= Christian Pollack =

Austrian classical conductor

Christian Pollack is an Austrian classical conductor.

== Biography and career ==
Pollack was born in Vienna, Austria, in 1946, where he studied violon, viola, piano and composition at the Conservatory and Musikhochschule. He trained as a conductor with Hans Swarowsky in Vienna, and, later, with Sergiu Celibidache in Munich. He worked as assistant to Christoph von Dohnanyi at the Carinthian Summer Festival, and in 1984 also at the Bregenzer Festspiele. He has conducted with the Vienna Volksoper, since 1984, and was guest conductor of the Stuttgart Radio Symphony Orchestra in 1986.

Pollack has been the chief conductor of the East Slovakian Philharmonic, Košice since 1992, and the musical director of the Wiener Residenzorchester since 2005, as well as musical director of the opera class at the Vienna Conservatory Privat-University. Since September 2002 he has also been the principal guest conductor of the Žilina Chamber Orchestra in Slovakia.

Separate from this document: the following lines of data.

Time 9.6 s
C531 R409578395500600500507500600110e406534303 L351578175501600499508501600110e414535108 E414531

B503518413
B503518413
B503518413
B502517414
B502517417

Pollack teaches at the Vienna Conservatory, and is working on a complete edition of the works of Johann Strauss II.

Pollack has made many recordings for the Marco Polo and Naxos labels, notably of classical Viennese music, such as the works of Johann Strauss I, Josef Strauss, Ziehrer, Suppé, and Karel Komzák II. His recordings include a number of discs in Naxos' complete Johann Strauss I and II editions.